Islam: a Torino "per contribuire a pace sociale"

"E' importante perché i musulmani sono parte integrante della società italiana e vogliamo contribuire al bene della nostra società". Così sul convegno nazionale "Islam. Rinnovamento, etica e spiritualità", in programma il 26 marzo al Lingotto di Torino, il segretario nazionale dell'associazione Psm (Partecipazione e spiritualità musulmana), Abdellah Labdidi, ha presentato il convegno in Comune a Torino, sottolineando: "I temi affrontati vogliono arricchire il panorama culturale e sociopolitico.

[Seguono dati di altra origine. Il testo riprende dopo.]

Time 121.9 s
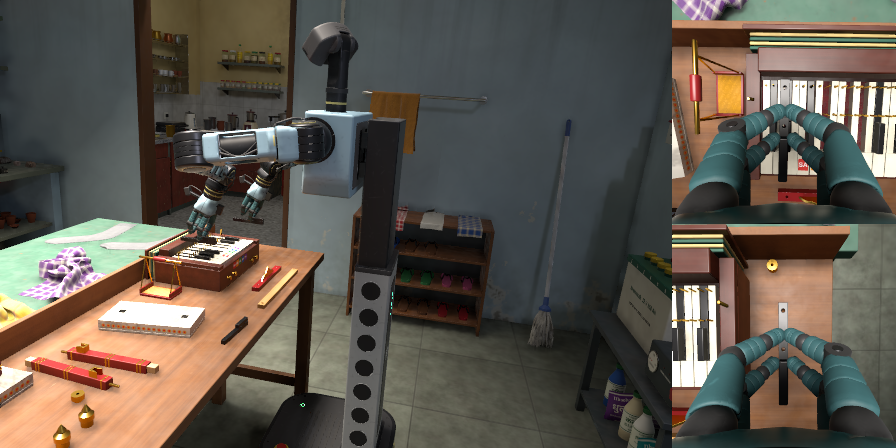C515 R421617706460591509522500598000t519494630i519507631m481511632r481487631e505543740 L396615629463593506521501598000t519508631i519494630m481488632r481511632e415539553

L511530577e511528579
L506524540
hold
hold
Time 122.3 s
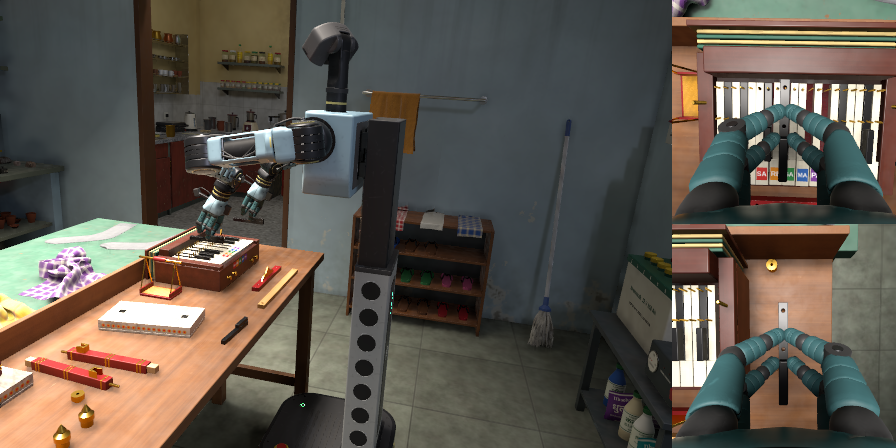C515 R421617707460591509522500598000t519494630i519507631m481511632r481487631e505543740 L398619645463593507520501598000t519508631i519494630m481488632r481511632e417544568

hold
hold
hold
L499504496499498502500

I drammatici episodi di terrorismo e islamofobia scuotono le coscienze sul bisogno di pace sociale, per cui serve colmare l'ignoranza reciproca".

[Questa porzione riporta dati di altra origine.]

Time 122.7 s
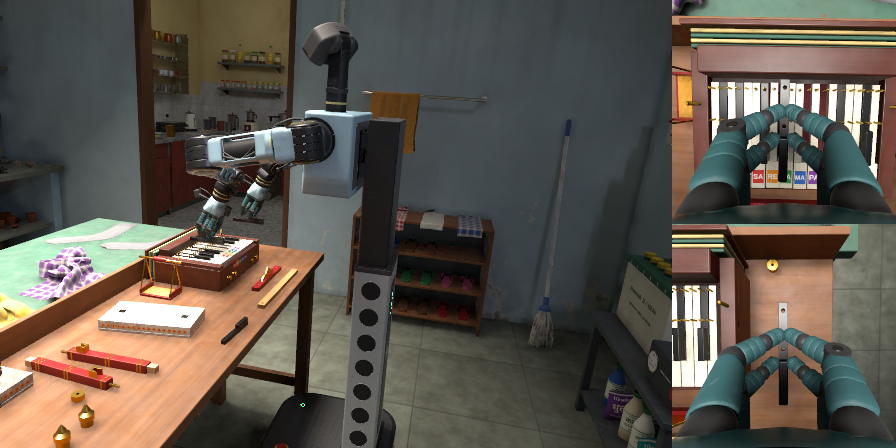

Sono circa 1700 tra musulmani e non i partecipanti attesi domenica con il direttore del centro studi Ibn Ghazi del Marocco, Driss Makboul, il direttore del centro studi sulla modernità di Parigi, Ahmed Rahmani, lo storico del pensiero islamico dell'Università di Trento, Massimo Campanini, lo scrittore Pietrangelo Buttafuoco, la sociologa Sumaya Abdel Qader. "La presenza musulmana in Italia non può essere considerata solo in termini di ordine pubblico e sicurezza, ma anche come ricchezza culturale ed etica per il Paese - ha sottolineato il segretario nazionale di Psm, Abdellah Labdidi - per questo il convegno vuole essere un momento di riflessione su un islam che rispetta il credo e le pratiche musulmane facendo proprie la cultura e i principi del vivere comune in Italia, un islam che insiste su un approccio positivo alla cultura e su un senso di appartenenza consapevole e di cittadinanza responsabile e aperta". "L'attualità - ci consegna uno scenario diverso - ha proseguito - episodi di violenza, terrorismo, intolleranza e islamofobia scuotono le coscienze sul futuro della convivenza pacifica nelle società plurali e di fronte alla paralisi di cui sembra soffrire il pensiero musulmano contemporaneo si rende urgente un rinnovamento che si fondi, innanzitutto, su un'autentica e profonda riconciliazione con la dimensione spirituale fondamentale della fede musulmana e su un rinnovato e creativo impegno nell'Ijtihad".

Annunciata anche la presenza, tra gli altri, della sindaca, Chiara Appendino, e di don Luigi Ciotti. "E' un onore ospitarvi - ha affermato il presidente del Consiglio comunale, Fabio Versaci - perché questo evento serve a dare segnali a chi cerca di speculare su determinati argomenti". Per la Regione Piemonte l'assessora Monica Cerutti ha spiegato come proprio oggi in Giunta sia iniziato "l'iter per la nuova legge sull'immigrazione, chiamato di promozione della cittadinanza". "Serve ragionare sulla differenza tra religiosità e partecipazione civile - ha detto l'assessore comunale Marco Giusta - e riconoscere il diritto di cittadinanza".